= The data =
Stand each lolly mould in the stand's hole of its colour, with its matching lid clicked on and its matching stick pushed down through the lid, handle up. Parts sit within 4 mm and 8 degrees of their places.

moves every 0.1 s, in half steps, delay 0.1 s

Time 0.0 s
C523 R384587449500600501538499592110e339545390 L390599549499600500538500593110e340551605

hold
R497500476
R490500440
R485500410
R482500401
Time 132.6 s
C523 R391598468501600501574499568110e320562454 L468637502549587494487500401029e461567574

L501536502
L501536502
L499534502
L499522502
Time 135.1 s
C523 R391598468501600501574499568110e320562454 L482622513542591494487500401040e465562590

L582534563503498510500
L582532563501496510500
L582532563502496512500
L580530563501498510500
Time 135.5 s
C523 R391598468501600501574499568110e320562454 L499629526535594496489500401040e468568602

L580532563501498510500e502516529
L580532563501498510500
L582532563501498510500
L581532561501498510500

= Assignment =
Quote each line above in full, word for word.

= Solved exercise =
Stand each lolly mould in the stand's hole of its colour, with its matching lid clicked on and its matching stick pushed down through the lid, handle up. Parts sit within 4 mm and 8 degrees of their places.

moves every 0.1 s, in half steps, delay 0.1 s

Time 0.0 s
C523 R384587449500600501538499592110e339545390 L390599549499600500538500593110e340551605

hold
R497500476
R490500440
R485500410
R482500401
Time 132.6 s
C523 R391598468501600501574499568110e320562454 L468637502549587494487500401029e461567574

L501536502
L501536502
L499534502
L499522502
Time 135.1 s
C523 R391598468501600501574499568110e320562454 L482622513542591494487500401040e465562590

L582534563503498510500
L582532563501496510500
L582532563502496512500
L580530563501498510500
Time 135.5 s
C523 R391598468501600501574499568110e320562454 L499629526535594496489500401040e468568602

L580532563501498510500e502516529
L580532563501498510500
L582532563501498510500
L581532561501498510500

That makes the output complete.